More than half of all personal bankrupts are in their 20s. Credit-card debt is going through the roof. As a result, the number of bankruptcies has hit an all-time high.

It is personal bankruptcies rather than business ones which are zooming up. Enterprise Act changes have cut the time to be discharged from bankruptcy to a maximum of one year.

For some, saddled with thousands of pounds of debt, bankruptcy is the new get-out-of-jail-free card. Last year, 75pc of all bankruptcies were self-declared - the highest proportion ever and more than double the rate of four years ago.

This region has always had a work hard, play hard reputation, with people spending rather than saving. Fifty years ago there was also a culture of paying for what you bought there and then, when you could afford it, rather than opting for hire purchase. How times change.

Young people are now offered credit wherever they turn. The expense of student fees, loans, living independently, furniture, clothes, travel and cars mounts up frighteningly. Many under-30s borrow more money to cover repayments of loans, and that leads to a debt trap.

What is even more surprising is the shocking rise in serious debt affecting retired people.

Apparently GPs are reporting that more elderly patients are coming to discuss non-medical problems such as debt.
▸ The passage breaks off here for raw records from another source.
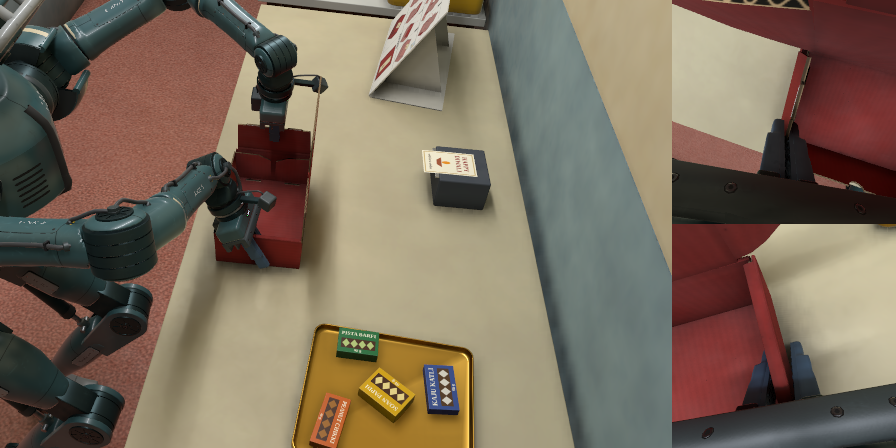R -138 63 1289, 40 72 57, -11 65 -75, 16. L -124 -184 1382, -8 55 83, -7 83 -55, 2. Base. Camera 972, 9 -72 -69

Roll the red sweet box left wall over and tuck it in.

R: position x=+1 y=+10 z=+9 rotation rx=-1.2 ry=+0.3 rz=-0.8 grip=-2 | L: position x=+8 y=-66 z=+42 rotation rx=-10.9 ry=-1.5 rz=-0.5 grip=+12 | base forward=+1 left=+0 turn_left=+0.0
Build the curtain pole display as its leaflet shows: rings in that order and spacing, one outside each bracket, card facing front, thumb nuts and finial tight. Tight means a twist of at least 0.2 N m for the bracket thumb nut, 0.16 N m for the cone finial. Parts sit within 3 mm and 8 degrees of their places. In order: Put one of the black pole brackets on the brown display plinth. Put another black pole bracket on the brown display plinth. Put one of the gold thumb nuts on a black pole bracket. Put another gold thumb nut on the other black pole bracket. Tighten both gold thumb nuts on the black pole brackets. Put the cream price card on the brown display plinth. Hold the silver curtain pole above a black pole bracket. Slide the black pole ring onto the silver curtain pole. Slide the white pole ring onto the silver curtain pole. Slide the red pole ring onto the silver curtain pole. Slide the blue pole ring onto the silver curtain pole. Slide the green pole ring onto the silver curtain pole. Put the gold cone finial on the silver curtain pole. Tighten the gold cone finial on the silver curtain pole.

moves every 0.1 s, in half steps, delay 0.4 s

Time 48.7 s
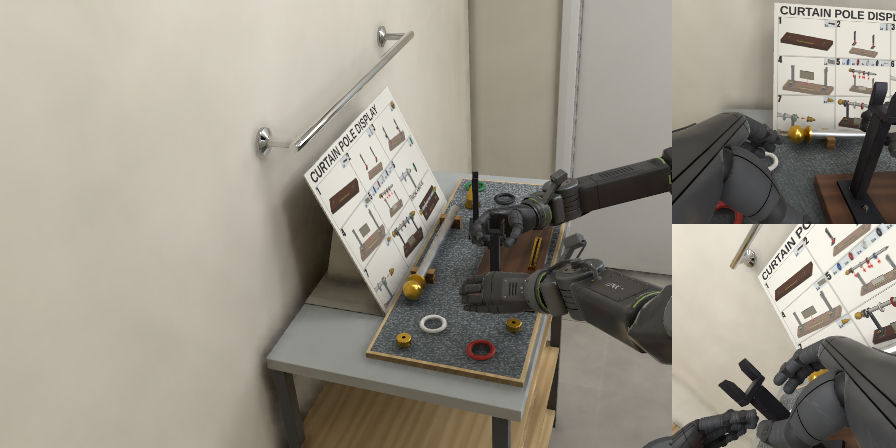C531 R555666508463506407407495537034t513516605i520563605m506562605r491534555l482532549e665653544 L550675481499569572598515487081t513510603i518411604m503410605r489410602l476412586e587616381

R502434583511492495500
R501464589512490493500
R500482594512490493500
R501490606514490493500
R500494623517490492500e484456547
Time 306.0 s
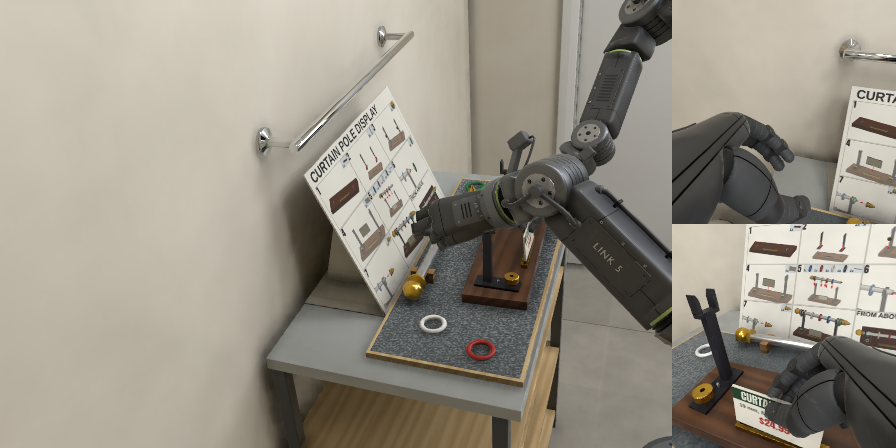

And a recent study by Age Concern shows that baby-boomers are running up more debts in their 50s than previous generations did.

Older borrowers are being squeezed at both ends, by children who are financially dependent well into adulthood and by their parents who are living longer and needing care.

"Neither a borrower, nor a lender be" may be a fine sentiment, but in reality only the very rich can avoid the need to borrow, whether to buy a home, a car or just to cover the minutiae of daily life.

We all need more information and education about the consequences of credit-card debt, personal loans and overspending.

Aggressive marketing of credit is endemic and is derailing careers, retirements and stress-free lives. It needs to be balanced with equally uncompromising warnings of what lies in store for a buy now, pay later culture, or more restrictions on those companies offering people the prospect of easy money.